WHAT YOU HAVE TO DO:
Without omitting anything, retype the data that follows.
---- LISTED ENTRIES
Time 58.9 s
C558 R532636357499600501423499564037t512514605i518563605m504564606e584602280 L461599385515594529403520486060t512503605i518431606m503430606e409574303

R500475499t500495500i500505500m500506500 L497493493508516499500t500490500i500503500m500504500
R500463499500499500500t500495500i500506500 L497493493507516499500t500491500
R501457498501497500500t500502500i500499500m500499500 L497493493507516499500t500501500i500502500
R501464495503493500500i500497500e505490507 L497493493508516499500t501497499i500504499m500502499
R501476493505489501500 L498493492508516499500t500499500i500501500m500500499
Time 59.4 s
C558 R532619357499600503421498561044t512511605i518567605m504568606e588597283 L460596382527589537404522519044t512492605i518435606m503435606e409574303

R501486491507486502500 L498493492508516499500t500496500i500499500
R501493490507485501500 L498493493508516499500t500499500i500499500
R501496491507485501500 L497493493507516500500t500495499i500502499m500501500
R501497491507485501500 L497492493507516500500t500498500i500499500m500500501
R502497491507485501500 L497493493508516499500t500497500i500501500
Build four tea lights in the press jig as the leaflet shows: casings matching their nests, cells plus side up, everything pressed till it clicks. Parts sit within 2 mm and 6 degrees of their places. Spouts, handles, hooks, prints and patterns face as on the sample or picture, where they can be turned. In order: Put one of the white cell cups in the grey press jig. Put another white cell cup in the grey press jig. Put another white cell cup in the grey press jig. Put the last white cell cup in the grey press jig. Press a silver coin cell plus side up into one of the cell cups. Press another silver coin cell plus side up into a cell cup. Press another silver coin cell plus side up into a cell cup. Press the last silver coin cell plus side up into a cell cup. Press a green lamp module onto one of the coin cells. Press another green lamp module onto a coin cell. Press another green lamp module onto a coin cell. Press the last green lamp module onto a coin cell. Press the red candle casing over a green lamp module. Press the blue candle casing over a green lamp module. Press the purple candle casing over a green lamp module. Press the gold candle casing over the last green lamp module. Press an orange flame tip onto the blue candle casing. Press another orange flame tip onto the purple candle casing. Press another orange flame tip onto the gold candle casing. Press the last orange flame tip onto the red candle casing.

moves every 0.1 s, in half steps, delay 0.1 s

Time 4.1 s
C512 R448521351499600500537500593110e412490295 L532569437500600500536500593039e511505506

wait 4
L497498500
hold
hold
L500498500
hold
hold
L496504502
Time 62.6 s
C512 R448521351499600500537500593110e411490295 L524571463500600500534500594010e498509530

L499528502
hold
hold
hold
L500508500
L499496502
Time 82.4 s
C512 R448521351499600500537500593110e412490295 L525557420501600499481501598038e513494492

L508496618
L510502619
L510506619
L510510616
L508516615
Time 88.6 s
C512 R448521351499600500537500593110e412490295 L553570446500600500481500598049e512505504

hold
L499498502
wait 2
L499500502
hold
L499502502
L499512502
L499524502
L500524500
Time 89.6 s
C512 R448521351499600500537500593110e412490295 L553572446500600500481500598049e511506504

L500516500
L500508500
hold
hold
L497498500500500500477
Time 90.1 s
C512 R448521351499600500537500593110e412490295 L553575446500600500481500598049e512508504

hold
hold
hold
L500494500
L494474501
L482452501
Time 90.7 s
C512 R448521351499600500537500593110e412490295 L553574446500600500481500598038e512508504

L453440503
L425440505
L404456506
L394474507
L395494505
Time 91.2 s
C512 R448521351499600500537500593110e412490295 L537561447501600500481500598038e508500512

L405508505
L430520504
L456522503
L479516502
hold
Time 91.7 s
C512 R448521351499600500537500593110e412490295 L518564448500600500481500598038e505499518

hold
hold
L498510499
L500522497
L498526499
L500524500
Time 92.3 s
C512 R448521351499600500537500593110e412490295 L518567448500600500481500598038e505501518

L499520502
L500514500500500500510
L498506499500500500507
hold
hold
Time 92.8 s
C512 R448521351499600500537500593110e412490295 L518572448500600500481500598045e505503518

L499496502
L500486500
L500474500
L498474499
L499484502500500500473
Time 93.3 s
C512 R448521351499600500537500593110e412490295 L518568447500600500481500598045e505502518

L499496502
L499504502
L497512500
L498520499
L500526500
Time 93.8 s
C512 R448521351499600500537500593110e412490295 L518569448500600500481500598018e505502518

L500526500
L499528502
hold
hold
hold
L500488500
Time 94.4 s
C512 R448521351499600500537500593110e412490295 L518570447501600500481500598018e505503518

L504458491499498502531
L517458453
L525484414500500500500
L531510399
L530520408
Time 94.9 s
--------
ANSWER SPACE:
Time 58.9 s
C558 R532636357499600501423499564037t512514605i518563605m504564606e584602280 L461599385515594529403520486060t512503605i518431606m503430606e409574303

R500475499t500495500i500505500m500506500 L497493493508516499500t500490500i500503500m500504500
R500463499500499500500t500495500i500506500 L497493493507516499500t500491500
R501457498501497500500t500502500i500499500m500499500 L497493493507516499500t500501500i500502500
R501464495503493500500i500497500e505490507 L497493493508516499500t501497499i500504499m500502499
R501476493505489501500 L498493492508516499500t500499500i500501500m500500499
Time 59.4 s
C558 R532619357499600503421498561044t512511605i518567605m504568606e588597283 L460596382527589537404522519044t512492605i518435606m503435606e409574303

R501486491507486502500 L498493492508516499500t500496500i500499500
R501493490507485501500 L498493493508516499500t500499500i500499500
R501496491507485501500 L497493493507516500500t500495499i500502499m500501500
R501497491507485501500 L497492493507516500500t500498500i500499500m500500501
R502497491507485501500 L497493493508516499500t500497500i500501500
Build four tea lights in the press jig as the leaflet shows: casings matching their nests, cells plus side up, everything pressed till it clicks. Parts sit within 2 mm and 6 degrees of their places. Spouts, handles, hooks, prints and patterns face as on the sample or picture, where they can be turned. In order: Put one of the white cell cups in the grey press jig. Put another white cell cup in the grey press jig. Put another white cell cup in the grey press jig. Put the last white cell cup in the grey press jig. Press a silver coin cell plus side up into one of the cell cups. Press another silver coin cell plus side up into a cell cup. Press another silver coin cell plus side up into a cell cup. Press the last silver coin cell plus side up into a cell cup. Press a green lamp module onto one of the coin cells. Press another green lamp module onto a coin cell. Press another green lamp module onto a coin cell. Press the last green lamp module onto a coin cell. Press the red candle casing over a green lamp module. Press the blue candle casing over a green lamp module. Press the purple candle casing over a green lamp module. Press the gold candle casing over the last green lamp module. Press an orange flame tip onto the blue candle casing. Press another orange flame tip onto the purple candle casing. Press another orange flame tip onto the gold candle casing. Press the last orange flame tip onto the red candle casing.

moves every 0.1 s, in half steps, delay 0.1 s

Time 4.1 s
C512 R448521351499600500537500593110e412490295 L532569437500600500536500593039e511505506

wait 4
L497498500
hold
hold
L500498500
hold
hold
L496504502
Time 62.6 s
C512 R448521351499600500537500593110e411490295 L524571463500600500534500594010e498509530

L499528502
hold
hold
hold
L500508500
L499496502
Time 82.4 s
C512 R448521351499600500537500593110e412490295 L525557420501600499481501598038e513494492

L508496618
L510502619
L510506619
L510510616
L508516615
Time 88.6 s
C512 R448521351499600500537500593110e412490295 L553570446500600500481500598049e512505504

hold
L499498502
wait 2
L499500502
hold
L499502502
L499512502
L499524502
L500524500
Time 89.6 s
C512 R448521351499600500537500593110e412490295 L553572446500600500481500598049e511506504

L500516500
L500508500
hold
hold
L497498500500500500477
Time 90.1 s
C512 R448521351499600500537500593110e412490295 L553575446500600500481500598049e512508504

hold
hold
hold
L500494500
L494474501
L482452501
Time 90.7 s
C512 R448521351499600500537500593110e412490295 L553574446500600500481500598038e512508504

L453440503
L425440505
L404456506
L394474507
L395494505
Time 91.2 s
C512 R448521351499600500537500593110e412490295 L537561447501600500481500598038e508500512

L405508505
L430520504
L456522503
L479516502
hold
Time 91.7 s
C512 R448521351499600500537500593110e412490295 L518564448500600500481500598038e505499518

hold
hold
L498510499
L500522497
L498526499
L500524500
Time 92.3 s
C512 R448521351499600500537500593110e412490295 L518567448500600500481500598038e505501518

L499520502
L500514500500500500510
L498506499500500500507
hold
hold
Time 92.8 s
C512 R448521351499600500537500593110e412490295 L518572448500600500481500598045e505503518

L499496502
L500486500
L500474500
L498474499
L499484502500500500473
Time 93.3 s
C512 R448521351499600500537500593110e412490295 L518568447500600500481500598045e505502518

L499496502
L499504502
L497512500
L498520499
L500526500
Time 93.8 s
C512 R448521351499600500537500593110e412490295 L518569448500600500481500598018e505502518

L500526500
L499528502
hold
hold
hold
L500488500
Time 94.4 s
C512 R448521351499600500537500593110e412490295 L518570447501600500481500598018e505503518

L504458491499498502531
L517458453
L525484414500500500500
L531510399
L530520408
Time 94.9 s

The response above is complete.